Nuclear factor kappa B (NF-κB) signaling way is the most important way in H.pylori -related gastric cancer (DiDonato et al., 2012). NF-κB is a group of transcription factors (RelA, RelB, c-Rel, NF-κB1/p50, and NF-κB2/p52), which form homo- and heterodimers and upregulate or suppress expression of many genes (Neumann and Naumann, 2007). The NF-κB-driven gene products include cytokines/chemokines IL-1, IL-8, TNF, IL-6, MCP-1, pro- ,and anti-apoptotic factors cIAPs, c-FLIP, A20, Bcl-XL, angiogenesis regulator vascular endothelial growth factor (VEGF), matrix metalloproteinases (MMP)-2, MMP-9 in non-transformed or tumor cells in response to a variety of stimuli, including growth factors, cytokines, hormones, microbial and chemical compounds (Maeda and Omata, 2008).

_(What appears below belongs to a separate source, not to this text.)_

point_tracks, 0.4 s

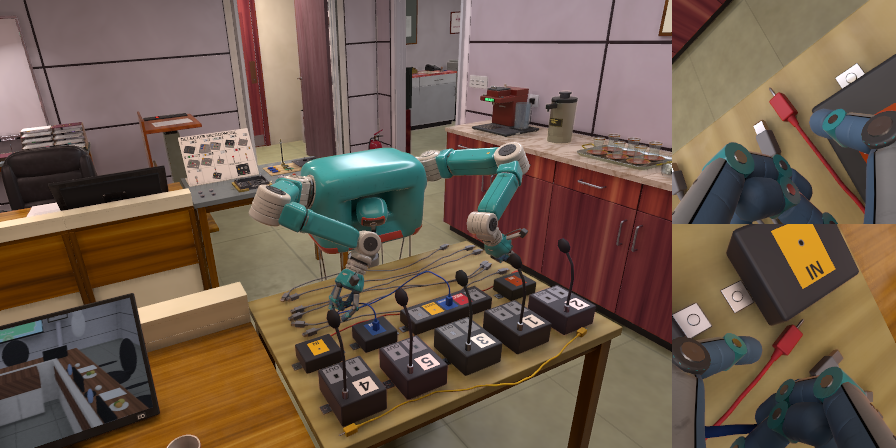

In a H. pylori infection gastric cell line, the infection can promote NF-κB- and AKT-mediated MMP-9 production, which lead to cell migration and invasion (Maubach et al., 2013). And previous study has demonstrated that NF-κB decreases the expression of E-cadherin in gastric cancer through regulation of other transcription factors, promoting EMT, tumor angiogenesis and metastatic dissemination (Nam et al., 2011; Hu et al., 2013).

Kahtan Al-Bayaty, Mustafa and others tested the serum E-cadherin status of 30 gastritis patients, 20 gastric ulcer patients, and 20 gastric cancer patients. They found that the E-cadherin level of all patients increased, and the gastric cancer group was significantly higher than the other groups. Increase, so E-cadherin can be used as a potential marker for the diagnosis of gastric cancer (Carneiro et al., 2012). The extracellular domain of E-cadherin can be broken down into 80 kDa fragments by proteases under certain pathological stimuli. These fragments can be soluble E-cadherin (sE-cadherin). In patients with intestinal and diffuse gastric cancer, serum soluble E-cadherin also presents a completely different pattern. The level of serum E-cadherin increases in intestinal gastric cancer, while in diffuse gastric cancer, especially in the advanced stage, its level decreases, so it may be a biomarker for the diagnosis of intestinal gastric cancer (Juhasz et al., 2003).

The abnormal expression of E-cadherin is related to the aggressiveness of gastric cancer, suggesting that this marker may serve as a negative prognostic factor for gastric cancer (Lazar et al., 2008; Xia et al., 2017; Kumar et al., 2021). Zhila Torabizadeh et al. detected the protein expression level of E-cadherin in the tumor tissues and adjacent tissues of 70 patients with gastric cancer. And they found among these 70 patients, 48.6% showed abnormal E-cadherin expression.the abnormal expression of E-cadherin has a strong correlation with tumor stage, tumor grade, depth of invasion and local lymph node involvement, this marker can be used as a predictor of tumor aggressiveness in gastric cancer (Torabizadeh et al., 2017; Wool Eom et al., 2020).

It can be seen that detecting the expression of E-cadherin or the alteration of the CDH1 gene encoded by it may provide promising applications for the diagnosis, prognosis or treatment targets of gastric cancer. E-cadherin and β-cadherin are often more related to advanced disease and poor prognosis. Chan AO et al. measured the expression of soluble E-cadherin in 116 patients with gastric adenocarcinoma included in the trial, and found that soluble E-cadherin can be used as a long-term predictor of cancer patients. It is an independent factor of survival, and it can be a potentially valuable prognostic factor for patients with gastric cancer before treatment (Chan et al., 2003b).